Иногда наши взгляды не совпадали. Тогда она говорила: “Мы не спорим. Я бываю настойчивой, но у меня вовсе нет задачи тебя переубедить. Нет задачи выбрать какое-то одно мнение. Представь, что каждая наша идея — это книга. Мы можем положить их рядом на стол. И это здорово, что у нас будут такие разные книги, каждая из которых имеет право на жизнь. Просто что-то выбираю я, а что-то выбираешь ты.”

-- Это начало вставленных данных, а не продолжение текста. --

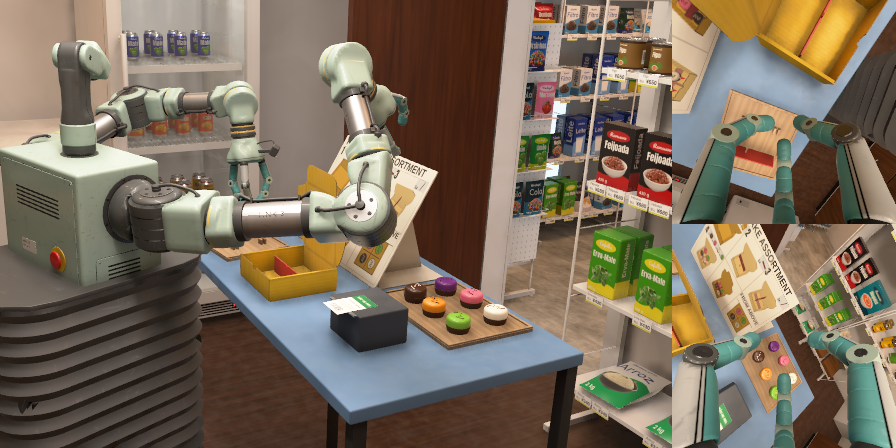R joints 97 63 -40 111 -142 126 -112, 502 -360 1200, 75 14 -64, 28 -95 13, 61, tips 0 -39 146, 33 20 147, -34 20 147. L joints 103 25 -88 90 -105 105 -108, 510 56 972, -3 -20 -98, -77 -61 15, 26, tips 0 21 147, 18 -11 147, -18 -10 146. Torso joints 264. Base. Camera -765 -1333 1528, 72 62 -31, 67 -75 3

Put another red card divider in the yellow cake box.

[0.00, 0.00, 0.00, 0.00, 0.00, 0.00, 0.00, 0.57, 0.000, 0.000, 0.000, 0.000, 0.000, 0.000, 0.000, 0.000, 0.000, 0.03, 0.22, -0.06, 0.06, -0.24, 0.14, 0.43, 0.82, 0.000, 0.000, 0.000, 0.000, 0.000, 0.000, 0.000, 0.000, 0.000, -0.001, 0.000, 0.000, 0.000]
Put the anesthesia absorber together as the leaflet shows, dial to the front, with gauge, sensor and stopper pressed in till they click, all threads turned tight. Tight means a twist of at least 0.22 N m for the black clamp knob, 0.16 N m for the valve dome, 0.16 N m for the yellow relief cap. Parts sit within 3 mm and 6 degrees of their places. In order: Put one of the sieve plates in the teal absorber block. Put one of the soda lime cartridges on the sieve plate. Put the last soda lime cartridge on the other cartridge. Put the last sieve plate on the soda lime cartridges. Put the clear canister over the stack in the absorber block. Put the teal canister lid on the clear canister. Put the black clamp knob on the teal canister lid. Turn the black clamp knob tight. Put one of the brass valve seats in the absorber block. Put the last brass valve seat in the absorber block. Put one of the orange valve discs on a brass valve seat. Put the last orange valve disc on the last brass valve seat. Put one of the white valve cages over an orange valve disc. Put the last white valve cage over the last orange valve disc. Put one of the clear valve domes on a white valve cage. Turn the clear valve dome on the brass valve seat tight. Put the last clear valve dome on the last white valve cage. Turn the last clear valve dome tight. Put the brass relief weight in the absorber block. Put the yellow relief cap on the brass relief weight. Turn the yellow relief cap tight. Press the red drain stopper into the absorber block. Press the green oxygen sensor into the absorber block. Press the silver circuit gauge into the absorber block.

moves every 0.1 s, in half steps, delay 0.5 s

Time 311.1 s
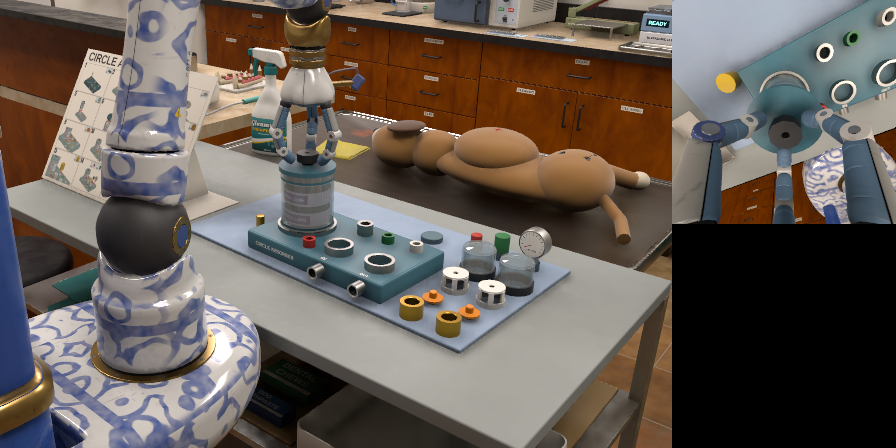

Ее звали Дианой. Позже я узнала, что кроме придуманной работы у нее есть реальная — она была главным астрологом ближайшего города. Чтобы наблюдать за звездами, она ночами залазила с телескопом на высокий дуб, а по утрам составляла прогнозы.


Мне было мирно и радостно жить рядом с ней. Я вдруг оказалась ценной и любимой, и узнала, какой близкой могу быть.


8.
Однажды в нашем тихом, уютном мире появился мужчина. Он пришел к дому по лесной тропе. Высокий, небритый, с черными густыми волосами. В простой, просторной одежде из льна и походным мешком за спиной.

Я увидела его из окна и замерла. Дыхание перехватило: он был точно таким, каким видела его в своих мечтах. Я любовалась им, пока он меня не заметил. Он улыбнулся — открыто, свободно — и помахал мне рукой. Я оторвала себя от окна и пошла к нему, на улицу, словно в трансе. Мне было страшно и стыдно. Лицо бросило в жар, тело дрожало.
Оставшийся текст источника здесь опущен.